We create innovative solutions.
We use cutting-edge products, services, and processes to accelerate innovation at the organizational level.
Now more than ever, organizations are embracing innovation initiatives. One of the key drivers of this shift is a growing awareness that traditional processes and tools are not powerful enough to address current environmental, social, and economic challenges. More and more we are confronted with wicked problems, which require new and different solutions. By addressing these innovation challenges, we can generate greater and more sustainable impact. In the words of UN Secretary-General António Guterres: “We need to do things differently and we need to do different things.”
We help our constituents move beyond conventional problem-solving approaches and toward innovation.
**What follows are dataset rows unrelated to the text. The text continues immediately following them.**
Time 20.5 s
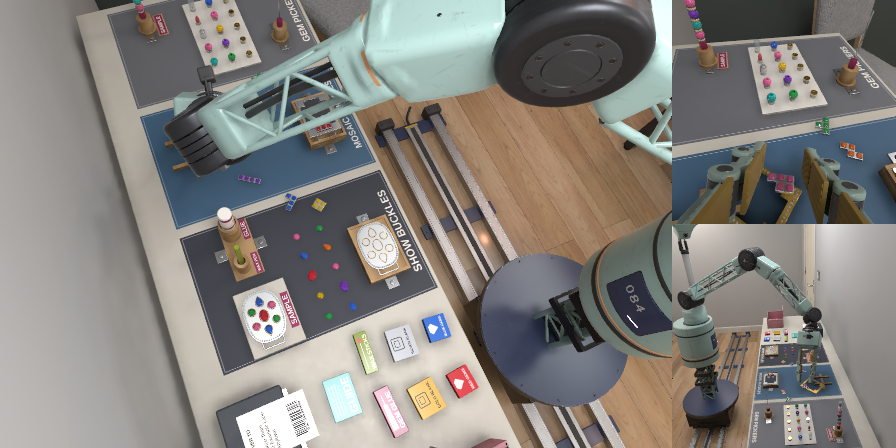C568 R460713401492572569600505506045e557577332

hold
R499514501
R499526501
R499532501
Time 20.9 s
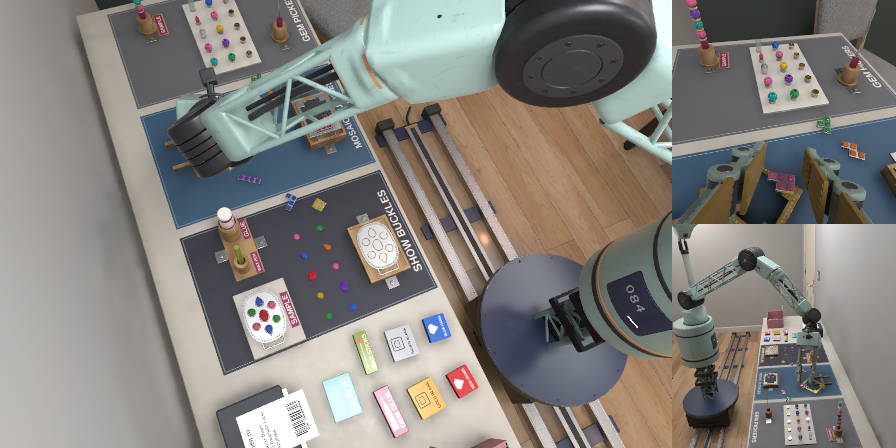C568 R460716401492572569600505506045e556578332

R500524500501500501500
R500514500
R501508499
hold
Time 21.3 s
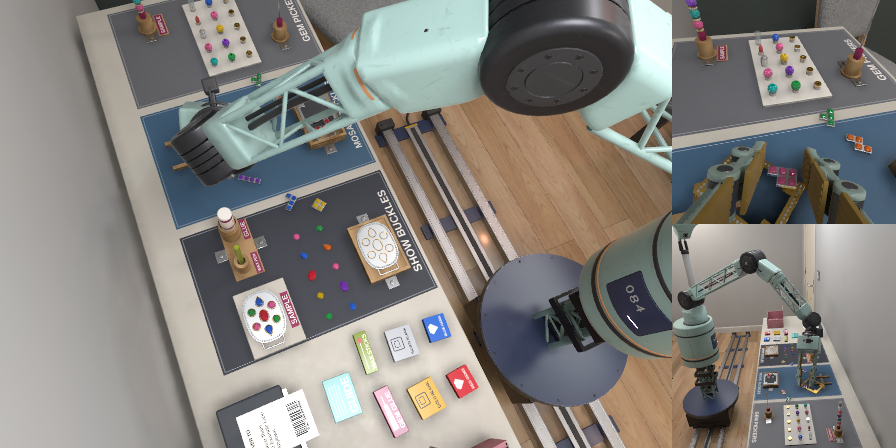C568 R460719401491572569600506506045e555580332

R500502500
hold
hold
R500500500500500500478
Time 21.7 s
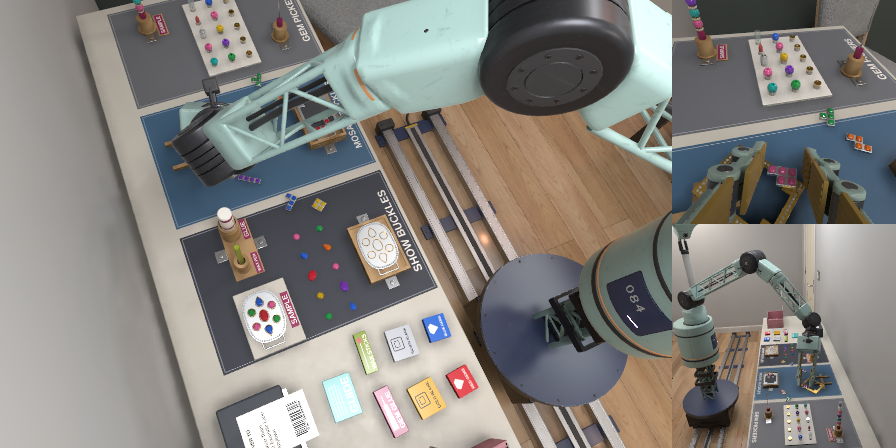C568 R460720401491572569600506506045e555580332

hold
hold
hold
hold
In the context of the ITCILO, innovation includes both the “what” (products and policies) and the “how” (processes and methods).
The Learning Innovation team uses three cutting-edge approaches to facilitate internal innovation processes with global partners.
Design thinking is a human-centered way to solve problems. It includes the use of iterative, lean, and agile testing through co-creation, with an emphasis on empathy. Since its inception, design thinking has been mainstreamed into the private as well as the public sectors.
Toolkits, such as those developed by IDEO or the ITCILO, aim to position the end-users of a hypothetical product at the heart of the creation process. It includes activities like challenge definition, stakeholder mapping, and user personas.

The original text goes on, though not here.